From 2004 to 2016, 233 HBeAg-negative CHB patients who completed 48 weeks of peginterferon treatment from 3 medical centers in Taiwan were retrospectively enrolled.

Results

During a median follow-up of 7.4 years, 27 cases achieved HBsAg loss. The cumulative incidences of HBsAg loss and HBsAg seroconversion at 3, 5, 10 years after peginterferon treatment were 4.7%, 9.4%, 14.2%, and 3.5%, 6.4%, 12.5%, respectively, in overall patients, and 15.9%, 29.1%, 37.3%, and 13.1%, 19%, 30.6%, respectively, in patients achieving sustained off-treatment virological response (SVR). By multivariate analysis, age (<35 years; hazard ratio [HR] = 3.742, P = .007), baseline HBsAg levels (<1250 IU/mL; HR = 4.849, P = .002), HBsAg decline at week 24 (≥1 log; HR = 5.660, P = .002), and achieving SVR (HR = 8.546, P = .006) were predictors of HBsAg loss. After achieving SVR, HBsAg loss rates were higher than 30% in 5 years among patients with either younger age or lower HBsAg at baseline.

Conclusions

HBsAg loss rate continues to increase after peginterferon treatment in HBeAg-negative CHB patients with SVR. Age, baseline HBsAg levels, on-treatment HBsAg decline, and achieving SVR are factors associated with long-term HBsAg loss.

Chronic hepatitis B virus (HBV) infection is estimated to affect 248 million people worldwide and is associated with the development of cirrhosis and hepatocellular carcinoma (HCC) [1]. Hepatitis B e antigen (HBeAg)-negative chronic hepatitis B (CHB), the predominant type of CHB worldwide, represents a progressive and difficult-to-cure phase in the natural history of chronic HBV infection [2]. The goal of antiviral therapy for CHB is to improve survival and quality of life by preventing disease progression and HCC development through sustained suppression of HBV and, ideally, the clearance of hepatitis B surface antigen (HBsAg), which is considered a functional cure of HBV infection [3–5]. Unfortunately, HBsAg loss is uncommon by current treatment strategies, especially in patients with HBeAg-negative CHB [6].

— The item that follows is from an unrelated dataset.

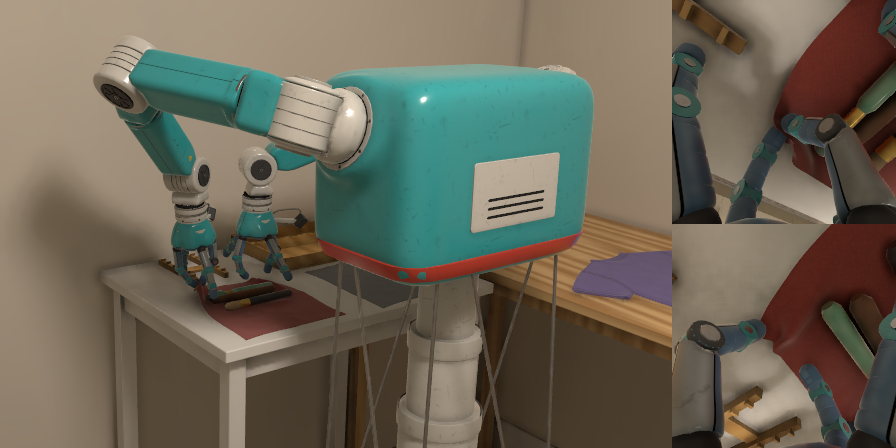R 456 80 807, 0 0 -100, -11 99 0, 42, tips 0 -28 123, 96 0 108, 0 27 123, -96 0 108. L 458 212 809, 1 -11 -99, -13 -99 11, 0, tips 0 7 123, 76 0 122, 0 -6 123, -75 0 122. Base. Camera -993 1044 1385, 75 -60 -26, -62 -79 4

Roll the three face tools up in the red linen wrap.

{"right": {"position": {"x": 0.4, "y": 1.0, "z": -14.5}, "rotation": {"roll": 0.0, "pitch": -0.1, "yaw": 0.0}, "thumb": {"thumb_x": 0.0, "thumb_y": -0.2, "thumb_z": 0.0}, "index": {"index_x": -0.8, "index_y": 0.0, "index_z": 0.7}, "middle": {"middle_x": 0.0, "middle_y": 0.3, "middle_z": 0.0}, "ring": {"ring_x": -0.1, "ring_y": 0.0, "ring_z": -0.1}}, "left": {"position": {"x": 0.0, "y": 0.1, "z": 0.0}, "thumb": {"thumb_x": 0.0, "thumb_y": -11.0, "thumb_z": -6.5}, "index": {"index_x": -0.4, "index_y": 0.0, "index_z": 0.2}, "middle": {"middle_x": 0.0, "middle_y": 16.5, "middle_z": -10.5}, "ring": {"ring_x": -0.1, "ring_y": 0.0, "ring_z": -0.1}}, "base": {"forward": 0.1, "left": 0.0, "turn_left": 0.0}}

Among the current standard antiviral therapies for CHB, peginterferon alfa (PegIFN) offers several benefits over nucleos(t)ide analogs (NUCs), including a finite duration of therapy and a higher rate of HBsAg loss [7]. In HBeAg-negative CHB patients, the 48-week PegIFN therapy leads to a sustained off-treatment virological response (SVR) in approximately 30% of patients, but HBsAg loss during PegIFN therapy is rare [8–11]. Nevertheless, the chance of HBsAg loss may continue to increase during long-term follow-up in patients achieving SVR. In the registration trial, only 3% of HBeAg-negative CHB patients had HBsAg loss 6 months after the end of PegIFN treatment, while the rate of HBsAg loss progressively increased to 9% at year 3 and 12% at year 5 [8, 12, 13]. On-treatment HBsAg declines have been shown to predict HBsAg loss after PegIFN therapy [14–16], while baseline predictors of long-term HBsAg loss remains undetermined.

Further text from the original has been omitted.